Federal health officials are requiring the strongest warning possible for the popular gout medication Uloric, which will include information about an increased risk of cardiovascular events or death.
Uloric (febuxostat) is a Takeda Pharmaceuticals medication that is designed to lower the blood uric levels among adults diagnosed with gout, which has rapidly become a blockbuster drug since it was introduced in 2009. However, recent research suggests that side effects of Uloric may carry serious heart risks when compared to alternative drug treatments.

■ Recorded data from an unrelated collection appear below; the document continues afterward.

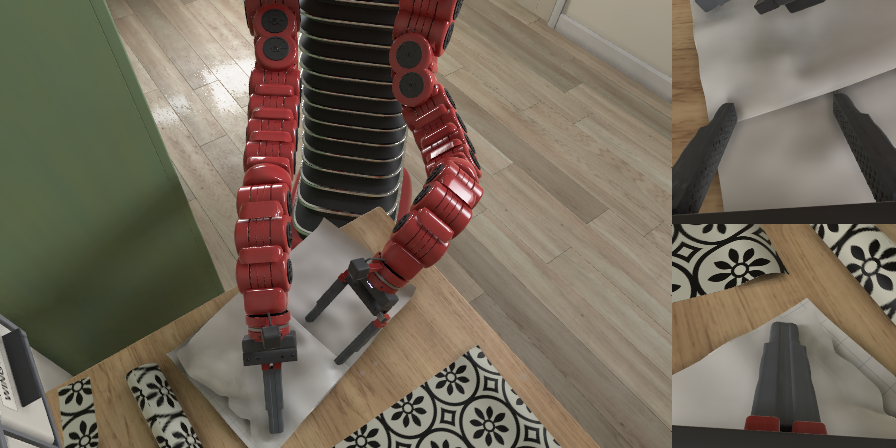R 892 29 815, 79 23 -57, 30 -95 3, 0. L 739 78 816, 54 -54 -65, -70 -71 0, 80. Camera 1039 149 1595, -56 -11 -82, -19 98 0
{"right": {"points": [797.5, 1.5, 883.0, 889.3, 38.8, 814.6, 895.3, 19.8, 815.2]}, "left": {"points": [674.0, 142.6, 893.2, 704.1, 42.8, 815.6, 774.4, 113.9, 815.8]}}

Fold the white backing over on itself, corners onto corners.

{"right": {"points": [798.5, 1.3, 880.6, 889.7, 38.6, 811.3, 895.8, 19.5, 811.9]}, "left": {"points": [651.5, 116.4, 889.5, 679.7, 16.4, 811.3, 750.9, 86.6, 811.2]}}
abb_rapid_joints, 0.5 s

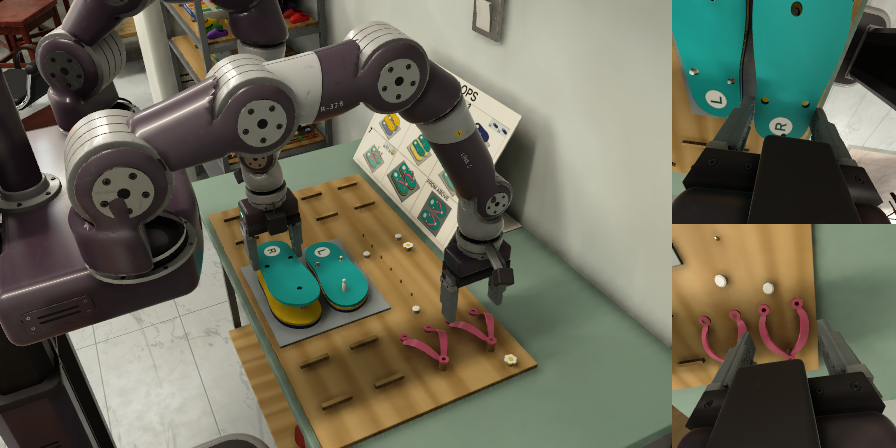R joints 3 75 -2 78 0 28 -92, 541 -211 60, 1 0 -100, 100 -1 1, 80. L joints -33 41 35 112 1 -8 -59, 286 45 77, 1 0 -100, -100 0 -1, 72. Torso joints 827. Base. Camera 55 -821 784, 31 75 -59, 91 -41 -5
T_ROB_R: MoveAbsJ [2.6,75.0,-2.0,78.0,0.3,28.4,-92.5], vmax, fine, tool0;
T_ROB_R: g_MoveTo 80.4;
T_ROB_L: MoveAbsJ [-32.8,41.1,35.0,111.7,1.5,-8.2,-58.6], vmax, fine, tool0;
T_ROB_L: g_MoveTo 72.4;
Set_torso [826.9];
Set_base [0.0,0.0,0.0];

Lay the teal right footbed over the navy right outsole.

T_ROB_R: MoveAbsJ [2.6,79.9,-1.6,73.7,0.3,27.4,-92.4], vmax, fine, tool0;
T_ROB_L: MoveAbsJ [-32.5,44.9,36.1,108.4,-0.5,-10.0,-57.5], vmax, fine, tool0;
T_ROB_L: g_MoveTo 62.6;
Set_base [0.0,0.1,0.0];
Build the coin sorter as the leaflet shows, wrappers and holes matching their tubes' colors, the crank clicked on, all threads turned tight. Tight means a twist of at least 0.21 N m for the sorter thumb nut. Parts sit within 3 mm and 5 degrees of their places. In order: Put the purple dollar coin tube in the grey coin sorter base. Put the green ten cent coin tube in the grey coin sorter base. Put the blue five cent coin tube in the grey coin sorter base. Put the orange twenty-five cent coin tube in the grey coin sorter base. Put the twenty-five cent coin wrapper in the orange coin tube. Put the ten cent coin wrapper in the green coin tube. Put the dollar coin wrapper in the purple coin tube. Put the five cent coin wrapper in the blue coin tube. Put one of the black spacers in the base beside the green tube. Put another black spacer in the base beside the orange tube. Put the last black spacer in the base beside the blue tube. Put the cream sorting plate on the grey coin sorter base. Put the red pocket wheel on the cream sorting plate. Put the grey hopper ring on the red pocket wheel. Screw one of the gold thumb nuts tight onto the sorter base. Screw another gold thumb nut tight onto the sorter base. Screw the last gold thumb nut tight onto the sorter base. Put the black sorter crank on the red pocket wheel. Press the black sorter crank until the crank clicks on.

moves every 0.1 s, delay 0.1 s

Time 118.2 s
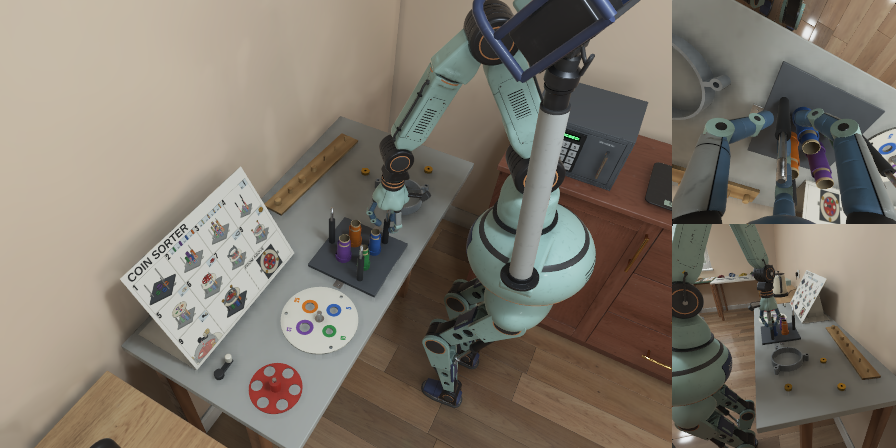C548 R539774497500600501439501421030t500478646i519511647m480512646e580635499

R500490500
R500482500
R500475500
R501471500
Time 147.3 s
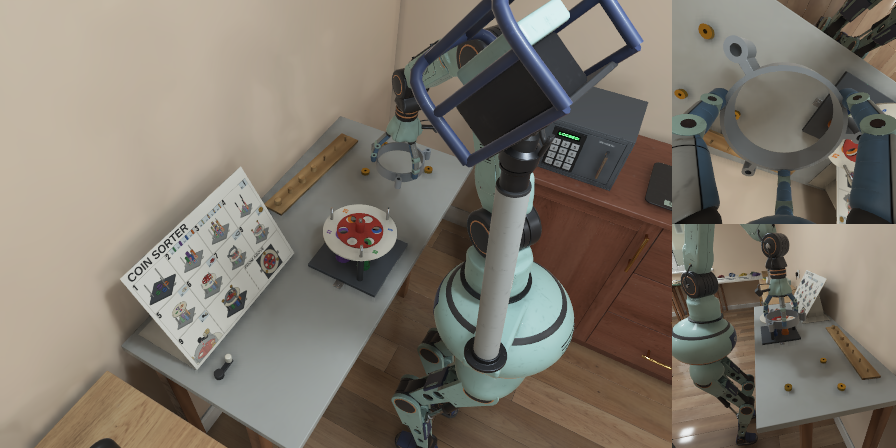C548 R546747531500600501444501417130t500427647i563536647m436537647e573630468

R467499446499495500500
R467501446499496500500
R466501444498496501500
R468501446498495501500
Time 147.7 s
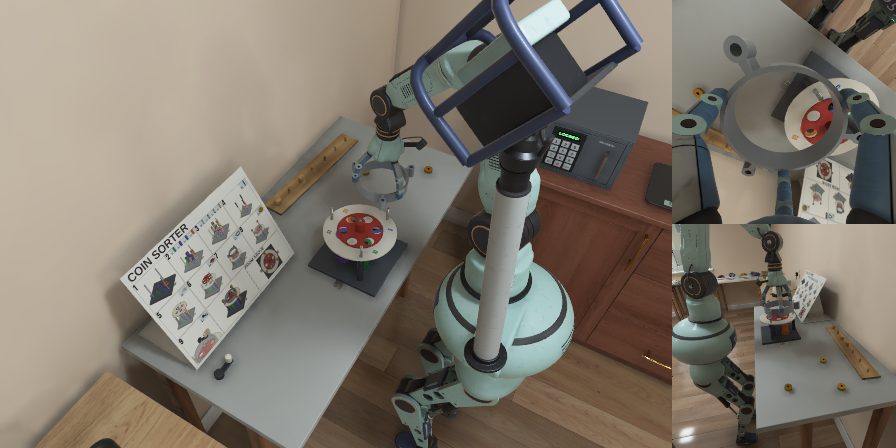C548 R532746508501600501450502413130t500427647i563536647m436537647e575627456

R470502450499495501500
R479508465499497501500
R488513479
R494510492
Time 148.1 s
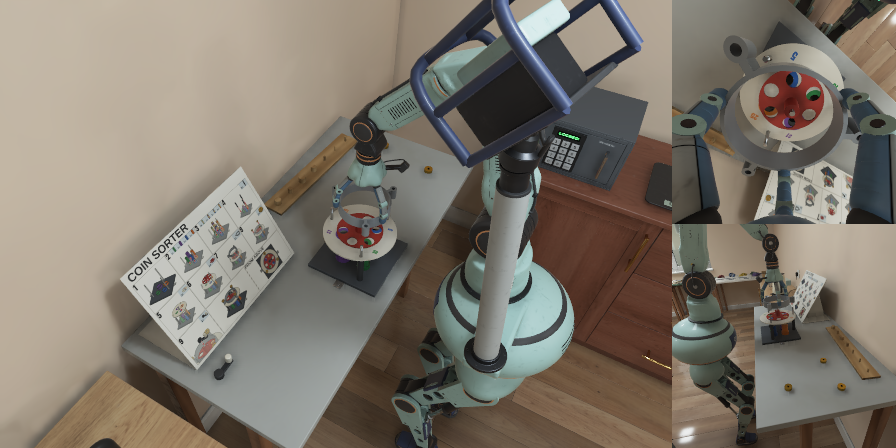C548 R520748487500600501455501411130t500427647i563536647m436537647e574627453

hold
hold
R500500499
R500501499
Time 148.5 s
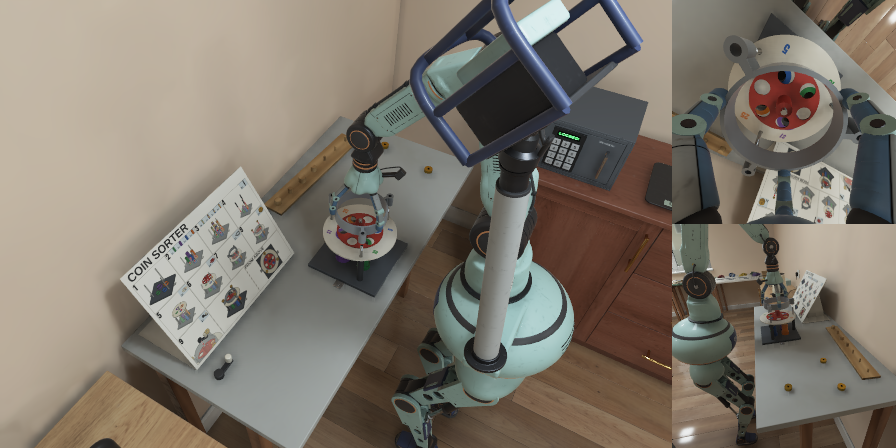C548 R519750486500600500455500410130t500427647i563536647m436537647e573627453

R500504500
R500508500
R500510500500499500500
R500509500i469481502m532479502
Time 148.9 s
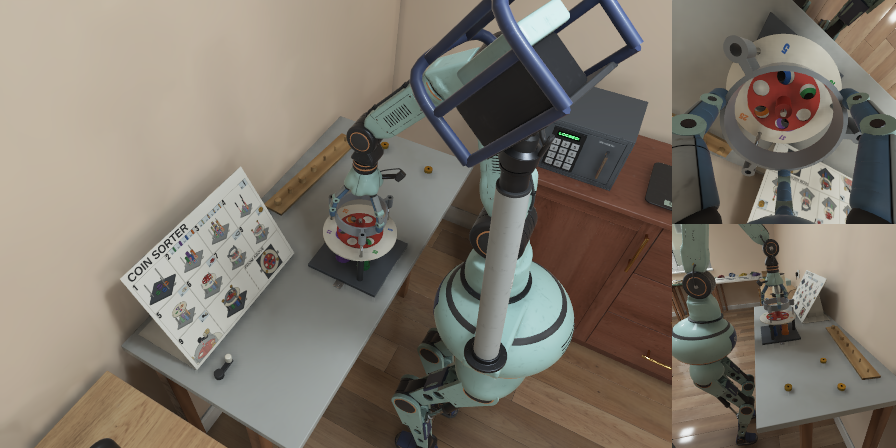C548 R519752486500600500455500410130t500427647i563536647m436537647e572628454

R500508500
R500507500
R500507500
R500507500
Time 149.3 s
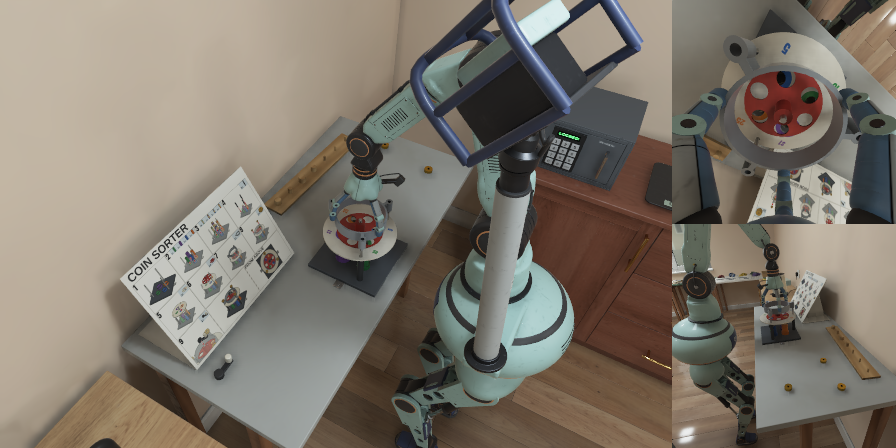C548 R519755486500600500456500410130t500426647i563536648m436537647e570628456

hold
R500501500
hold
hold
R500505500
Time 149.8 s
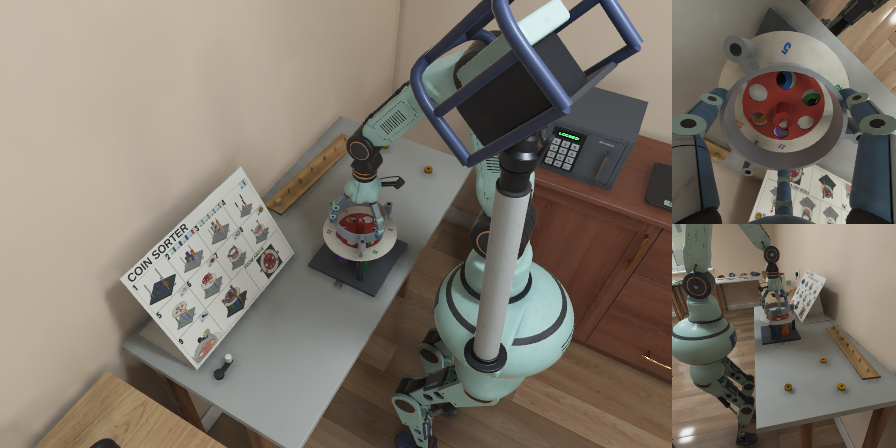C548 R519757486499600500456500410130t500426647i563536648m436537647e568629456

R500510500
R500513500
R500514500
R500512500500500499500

On February 21, officials from the U.S. Food and Drug Administration (FDA) announced the new Uloric “boxed” warning, indicating that the prominently placed label information will be required to inform consumers and the medical community about the risk of cardiovascular injury and overall death from combining medications or existing health problems while taking Uloric. Given the serious risk, the warning will be placed in a black box at the top of the label, which is the strongest warning the FDA can require a drug maker to place on their product.
The warning is designed to make sure patients and doctors are aware of increased risks associated with use of Uloric instead of allopurinol, which is an alternative uric acid reduction medication. FDA officials have also updated the Medication Guide to indicate that Uloric should only be prescribed as a secondary medication, when patients taking allopurinol experience severe side effects.
Since the medication was approved by the FDA with warnings about a potential risk of heart attacks, strokes and cardiovascular death, which were seen in its initial clinical trials, the FDA has required additional post-marketing safety research, which have produced concerning results.
Recent clinical trial data recorded 15 Uloric patient deaths from heart-related causes for every 1,000 patients treated for a year, which compared to 11 deaths from heart-related causes per 1,000 patients treated with allopurinol for a year. In addition, there were 26 deaths from any cause per 1,000 patients treated for a year with Uloric, compared to 22 deaths per 1,000 patients treated for a year with allopurinol.
As a result of this clinical trial, the FDA’s Arthritis Advisory Committee and Drug Safety and Risk Management Advisory Committee held a meeting in January to review safety data and determine if the health risks of Uloric outweighed the benefits of its use.
Although a Uloric recall was urged by some critics, panelists recommended several drastic Risk Evaluation and Mitigation Strategies (REMS), including keeping Uloric at a centralized pharmacy, and only making it available if both the patient and the physician previously had given informed consent recognizing the increased risk of cardiovascular mortality.
The panel held a 19 to 2 vote that recommended that Uloric be considered a mostly second-line therapy for a select population of patients that experience severe adverse reactions when given allopurinol first.
Since Uloric was approved by the FDA only ten years ago, the drug has was aggressively marketed to the roughly 9 million individuals nationwide who suffer from gout each year, quickly generating annual sales of approximately $1.9 billion by 2017.
However, since Uloric’ s debut on the market, skepticism about the safety of the drug has consistently surfaced. The original concerns about Uloric were raised in a whistleblower lawsuit filed in 2012 by Helen Ge, a former safety consultant with Takeda Pharmaceuticals. In her lawsuit, Ge alleged that Takeda defrauded Medicare and Medicaid by failing to report that Uloric could cause dangerous side effects when used in combination with other drugs, such as digoxin, imuran, methadone, and warfarin. Some of those interactions have been fatal, she warned.
It appears likely that a growing number of Uloric lawsuits may now be filed by individuals who have experienced heart problems or other injuries after using the medication.